LongCat - Infinite Long Video Generation

  setup long cat model in comfyui

 Despite major progress in generative video models, a few issues still hold them back such aslong videos often fall apart color drifting, flickering, and quality loss over time. Different tasks require different models like one for text to video, another for image to video, and another for continuation. High-resolution video generation is slow, making real workflows inefficient. LongCat is single, unified model that handles all major video generation tasks while producing longer, higher-quality videos, faster. This removes one of the biggest limitations in current video-generation systems.


longCat working principle
LongCat Working Principle



LongCat-Video stands on several strong research contributions:

-Unified Video Generation Architecture - One model natively supports text-to-video, image-to-video, and video continuation.

-Pretraining on Video-Continuation -This is what makes long, stable video generation possible.

-Coarse-to-Fine Generation Strategy-It refines frames across both time and space, making inference far more efficient.

-Block Sparse Attention-A major performance boost when generating high-resolution videos.

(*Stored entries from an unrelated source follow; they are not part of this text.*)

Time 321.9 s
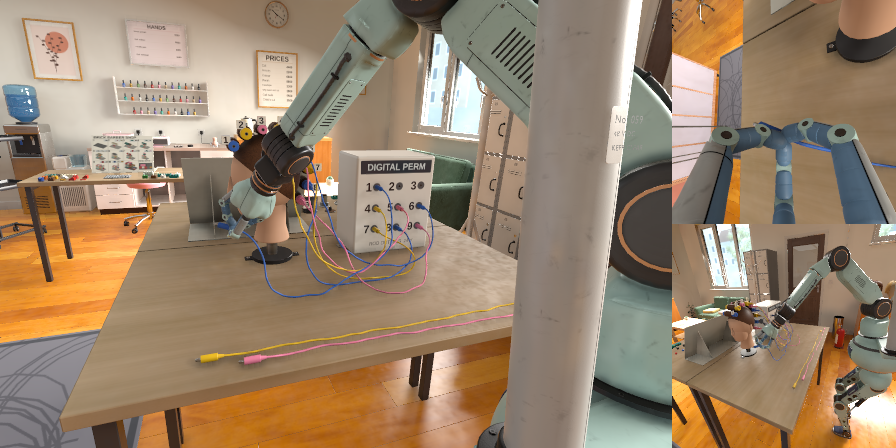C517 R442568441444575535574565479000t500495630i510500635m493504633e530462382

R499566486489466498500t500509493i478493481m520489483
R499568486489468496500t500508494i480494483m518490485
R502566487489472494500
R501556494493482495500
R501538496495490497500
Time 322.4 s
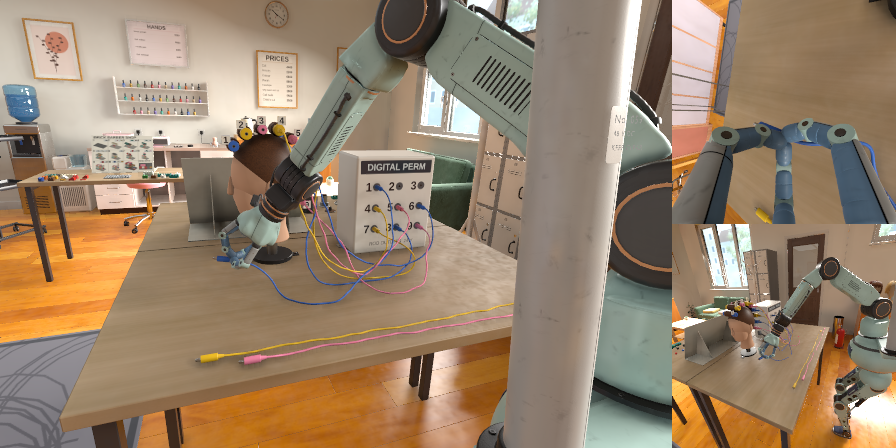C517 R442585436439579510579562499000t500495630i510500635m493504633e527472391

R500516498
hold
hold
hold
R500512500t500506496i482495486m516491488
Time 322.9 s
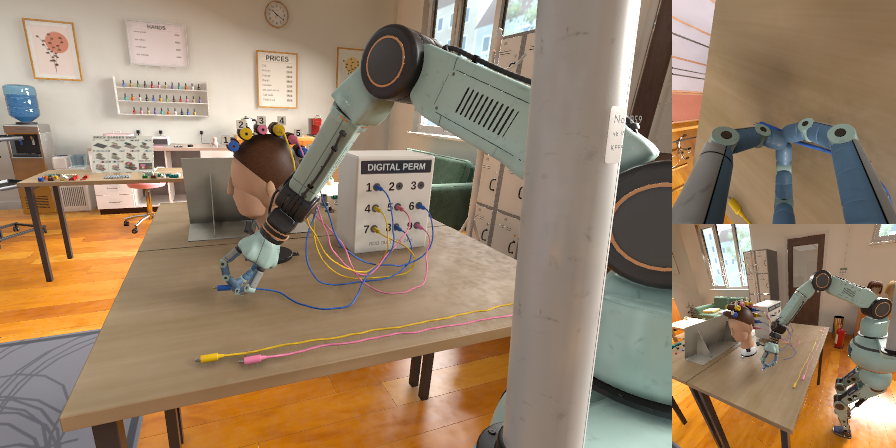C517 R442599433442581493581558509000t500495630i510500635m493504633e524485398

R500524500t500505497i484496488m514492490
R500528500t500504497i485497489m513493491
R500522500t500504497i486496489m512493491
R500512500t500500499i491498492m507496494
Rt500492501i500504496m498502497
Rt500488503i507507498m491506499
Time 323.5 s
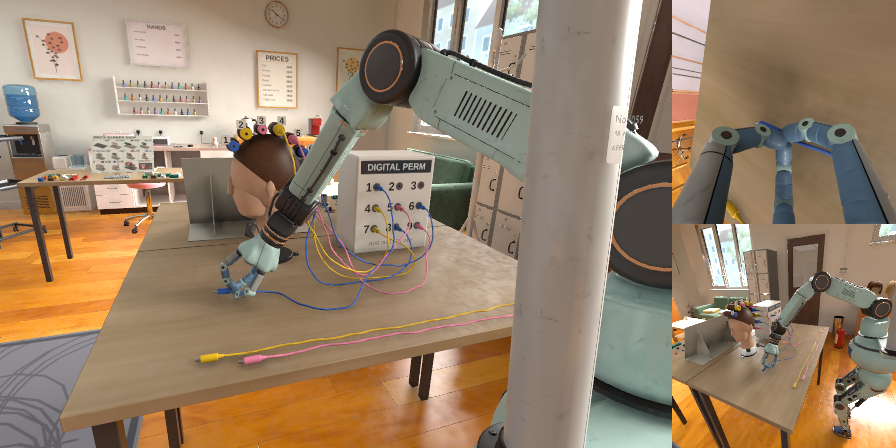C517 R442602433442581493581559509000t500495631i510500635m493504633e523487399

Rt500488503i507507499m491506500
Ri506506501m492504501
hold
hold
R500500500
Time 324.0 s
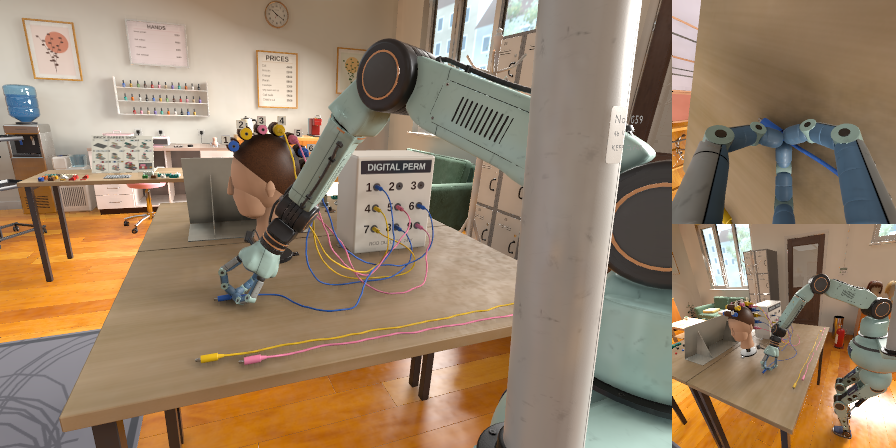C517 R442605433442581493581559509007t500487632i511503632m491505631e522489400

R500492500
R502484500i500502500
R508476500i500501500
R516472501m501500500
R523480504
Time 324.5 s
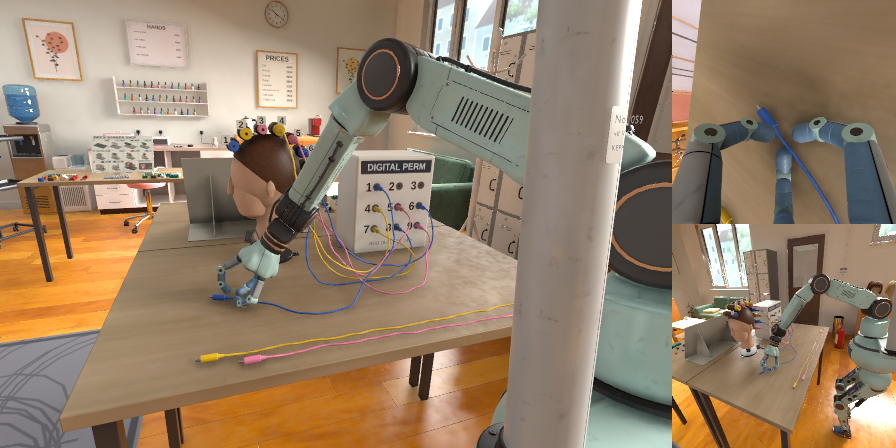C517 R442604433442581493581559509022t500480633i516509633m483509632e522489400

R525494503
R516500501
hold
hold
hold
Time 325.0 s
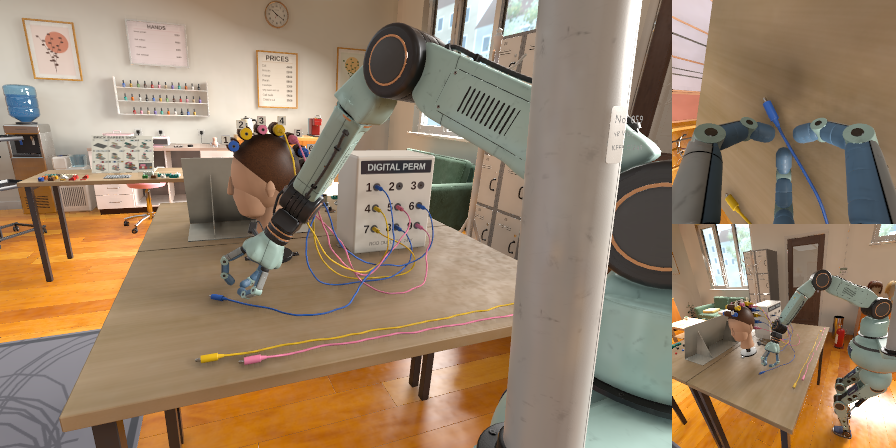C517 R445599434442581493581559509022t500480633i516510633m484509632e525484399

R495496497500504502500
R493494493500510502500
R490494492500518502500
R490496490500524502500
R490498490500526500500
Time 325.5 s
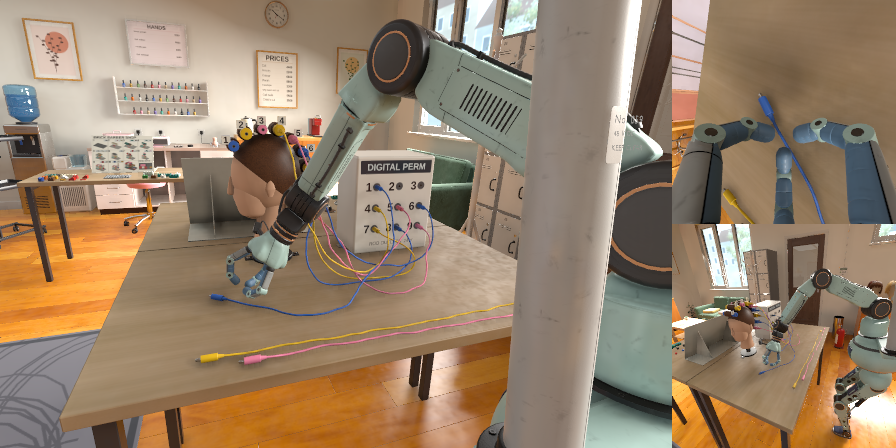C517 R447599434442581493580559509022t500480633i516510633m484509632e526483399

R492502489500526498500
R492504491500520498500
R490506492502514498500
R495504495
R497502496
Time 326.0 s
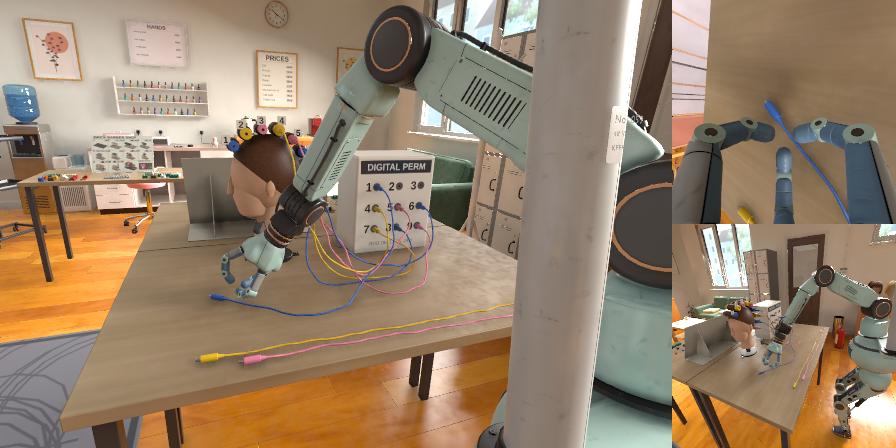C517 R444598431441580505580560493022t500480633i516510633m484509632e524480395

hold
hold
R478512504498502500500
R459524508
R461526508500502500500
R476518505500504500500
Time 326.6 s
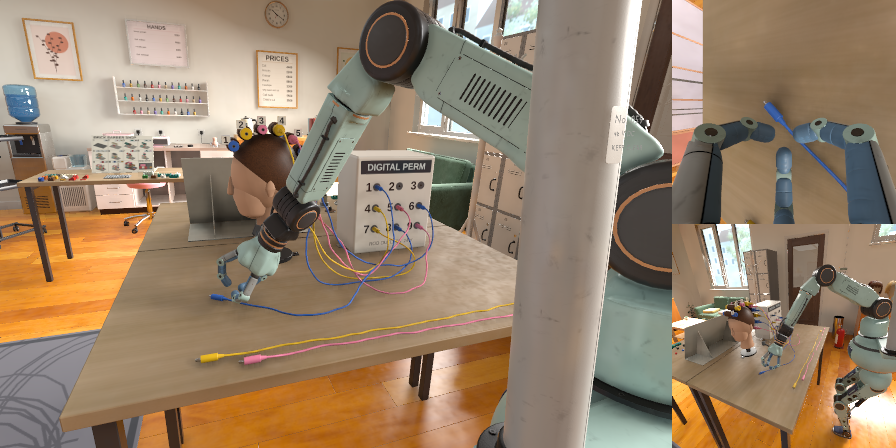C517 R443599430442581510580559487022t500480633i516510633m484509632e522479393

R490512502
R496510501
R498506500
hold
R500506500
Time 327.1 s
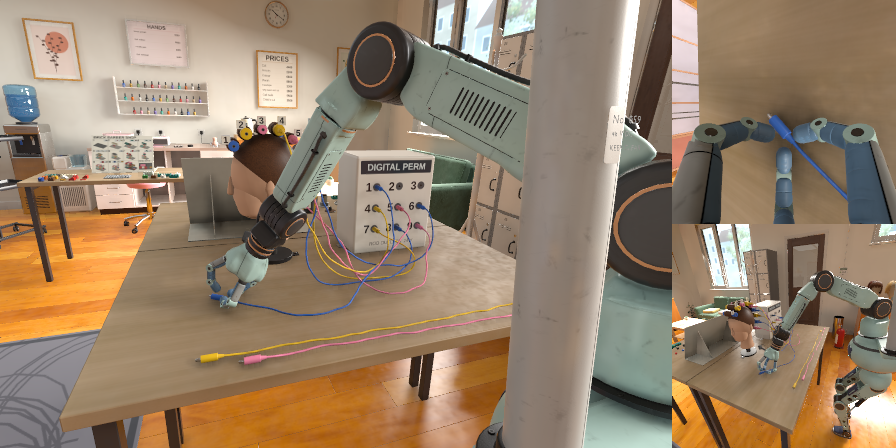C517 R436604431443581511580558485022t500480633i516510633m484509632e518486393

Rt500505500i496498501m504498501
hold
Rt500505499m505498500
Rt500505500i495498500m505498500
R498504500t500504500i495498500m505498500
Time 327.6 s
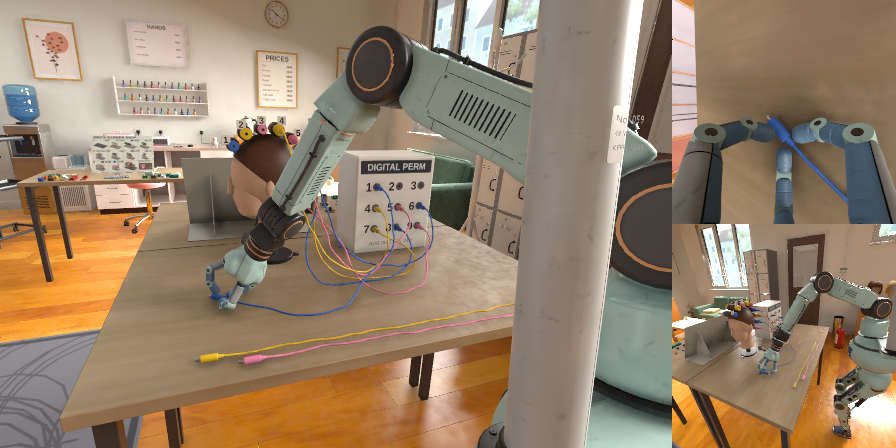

-Multi-Reward RLHF (GRPO)-Multiple reward signals improve coherence, realism, and alignment across tasks. 



LongCat model Showcase
LongCat model Showcase



From a research standpoint, it is a balanced combination of architecture innovation and advanced reinforcement learning. You can get the depth information by accessing their research paper.


 

Installation

Update comfyui from the manager

1. Setup ComfyUI if not yet. If already installed, update it from the Manager by selecting Update All.

2. Make sure you have Kijais custom node Wan Video wrapper installed. If already have then update the custom nodes from the Manager.

download long cat models and loras


3. Download LongCat models from Kijai's hugging face repository:
(a) LongCat model fp8 (LongCat_TI2V_comfy_fp8_e4m3fn_scaled_KJ.safetensors), for 12 to 16 GB VRAM.

(b) Long Cat BF16 (LongCat_TI2V_comfy_bf16.safetensors), for higher VRAM 24 GB or more with better output.

Download any of them as per your system resources, save it inside ComfyUI/models/diffusion_models folder.

4. Download lora models (any of them):

(a) Long Cat BF16 lora (LongCat_refinement_lora_rank128_bf16.safetensors), save this inside ComfyUI/models/loras folder. This needs only 12 steps.

(b) LongCat distill lora alpha(LongCat_distill_lora_alpha64_bf16.safetensors), save this inside ComfyUI/models/loras folder.

6. Restart and Refresh ComfyUI.


Workflow

1. Get the workflow (LongCat_TI2V_example_01.json) inside your ComfyUI/custom_nodes/ComfyUI-WanVideoWrapper/example_workflows folder.

 

LongCat_TI2V workflow


2. Drag and drop into ComfyUI. You will get missing red error nodes. Just install them from Manager. The workflow will be based on Wan 2.2 5b TI2V framework. So all the basic models(wan 5b TI2V model, wan2.1vae, umt5-xxl etc ) will be same. Load them all into its relative node.

3. Execute your workflow by setting up :
(a) Load your image into Load image node.

(b) Load Lora model into WanVideo Lora Select node.

(c) Load wan 2.1vae into Wanvideo vae loader.

(d) Load LongCat model into Wan Video Model Loader node. Select your attention generation model-flash att, sdpa, sage_atten etc.

(e) Add your detailed positive and negative prompts into prompt box.

(f) Hit run to execute the workflow. You can use the WanVideoblockSwap node to control the generation with block swapping techniques if having low VRAMs.

CFG-1
Shift-12
Inside wanVideo scheduler node, Scheduler- LongCat distill Euler


4. (a) Use infinite workflow for longer videos generation. You can extend it further for even longer videos but also takes longer inference time.

 

5 groups of same bunch of nodes

(b) There are total 5 groups of same bunch of nodes in the workflow. 

 

detach the nodes

To do the extension, move to the last group, then detach the nodes ImageBatchExtendWithOverlap and GetImageSizeAndCount

(c) Select and copy any of the group (as they are same), paste there. Your new group as extension is ready. 

Add new Reroute node 

(d) Add new Reroute node, connect the  ImageBatchExtendWithOverlap of older group to new Reroute node  and then to ImageBatchExtendWithOverlap node of new group.

 

attach the nodes 

(e) Finally, connect the ImageBatchExtendWithOverlap of new last group and GetImageSizeAndCount node. Then just repeat the same if you want to generate further longer videos.